This judgment reinforces the principles of establishing undue influence as laid out in Royal Bank of Scotland v Etridge (No2) [2002] 2 AC 773 and highlights the extent of knowledge required before a bank is deemed to have knowledge – actual, imputed or constructive, of undue influence.  Additionally, the judgment sets out the level of inquiry required by banks in respect of potential undue influence.


The case concerns a mortgage on the second defendant’s property. In 1999, the property was transferred to the joint names of the second defendant and her son, the first defendant. At this time, the property became subject to a charge, to secure funds totalling £40,000. It is believe that the re-mortgage was obtained to provide the first defendant with funds to run his business. From this point, the first defendant assumed responsibility for the mortgage payments.

Between 1999 and 2008 the property became subject to five further charges, the most recent of which being in favour of the claimant, The Mortgage Business Plc. It was evident that the subsequent re-mortgage transactions were for the purpose of funding the first defendant’s business and that it was the first defendant making the payments due under the respective mortgages.

The defendants failed to maintain payments on the claimant’s mortgage and arrears began to accrue, as a result of which the claimant commenced proceedings for possession of the property. The second defendant submitted that her obligations under the claimant’s mortgage were procured by undue influence on her by the first defendant.  Consequently, the second defendant argued that the claimant’s rights under the mortgage were affected by that undue influence and she was entitled to have the mortgage set aside as against her. Further, the second defendant submitted that the first defendant had no beneficial interest in the property and so, should the charge not be set aside against him, this would not create any equitable charge over the property.


The Court reviewed the established case law relating to undue influence, specifically the guidance provided in Royal Bank of Scotland v Etridge (No2) [2002] 2 AC 773, which identifies the questions the Court needs to address in matters where undue influence is raised:

Did the second defendant, at the relevant time, place trust and confidence in her son (the first defendant) in relation to her affairs?
Was the mortgage transaction with the bank such that it called for an explanation which did not involve undue influence?
Has the mortgage transaction been explained in a way which did not involve undue influence?
Whether advice given to the second defendant by her solicitor removed the effect of the earlier presumed undue influence; and
If the preceding questions are answered in favour of the second defendant, is the position of the bank affected by such undue influence?
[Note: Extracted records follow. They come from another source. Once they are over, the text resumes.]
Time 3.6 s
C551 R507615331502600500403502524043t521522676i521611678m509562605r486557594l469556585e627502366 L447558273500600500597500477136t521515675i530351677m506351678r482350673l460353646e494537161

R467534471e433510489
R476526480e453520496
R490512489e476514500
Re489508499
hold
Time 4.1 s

Does the bank have actual, imputed or constructive notice of the undue influence?

The Court concluded that the claimant did not have the relevant knowledge and it held that:

‘It is not necessary for the bank to play detective and to follow up any clue, however slight, which might indicate to them that the information provided was not scrupulously accurate…where one is dealing with constructive notice of undue influence, there is no requirement that [the bank] adopts a high level of prudence and scepticism.’

The Court emphasised that the test for constructive notice established in Royal Bank of Scotland v Etridge involves the bank being notified of the requirement to investigate a matter where ‘it is aware’ that the advance is as a result of undue influence by one borrower against another.
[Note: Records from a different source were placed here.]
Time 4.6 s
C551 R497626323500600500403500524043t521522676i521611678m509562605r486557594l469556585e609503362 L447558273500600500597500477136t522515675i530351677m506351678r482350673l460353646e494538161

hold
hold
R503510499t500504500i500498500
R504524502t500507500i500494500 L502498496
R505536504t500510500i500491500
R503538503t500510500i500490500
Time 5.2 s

Additionally, the Court reviewed the evidence in light of the second defendant’s alternative submission that the claimant had imputed knowledge of undue influence, as a result of the information provided to the conveyancing solicitors regarding the proposed use of the mortgage advance. Specifically, the Court assessed information that had been provided to the defendants’ solicitors in respect of the application. The Court concluded that this information came to the defendants’ solicitor’s knowledge in their capacity as solicitors for the defendants and not the claimant.  The Court reviewed the retainer between the claimant and the solicitors and concluded that the arrangement with the claimant was that the claimant would pay funds into the client account of the solicitor.  The Court submitted that what happened after the money left the client account was a matter between the solicitors and the defendants and did not concern the claimant. The Court concluded that when acting for the claimant, the solicitors did not need to give the claimant information about what was to happen with the balance of the advance when it left the client account.

Accordingly, the Court concluded that the claimant did not have knowledge of undue influence.

As a result of the Court’s findings in respect of the claimant’s alleged knowledge of undue influence, the Court concluded that it was not required to consider whether the claimant had complied with the requirements in Royal Bank of Scotland v Etridge. Additionally, the Court concluded that the question as to the first defendant’s beneficial interest in the property did not need to be addressed. Ultimately, the Court found that it would be inappropriate to grant anything other than an Order for possession.


This judgment emphasises the high threshold of evidence required to establish that a bank has knowledge – actual, imputed or constructive – of undue influence. Additionally, it highlights that, whilst banks can be as prudent as required in respect of protecting their own interests and making reasonable lending decisions, there is no similar requirement for a high level of prudence in respect of potential undue influence. Accordingly, a high level of evidence is required before the Court will need to assess whether a bank’s position is affected under Royal Bank of Scotland v Etridge.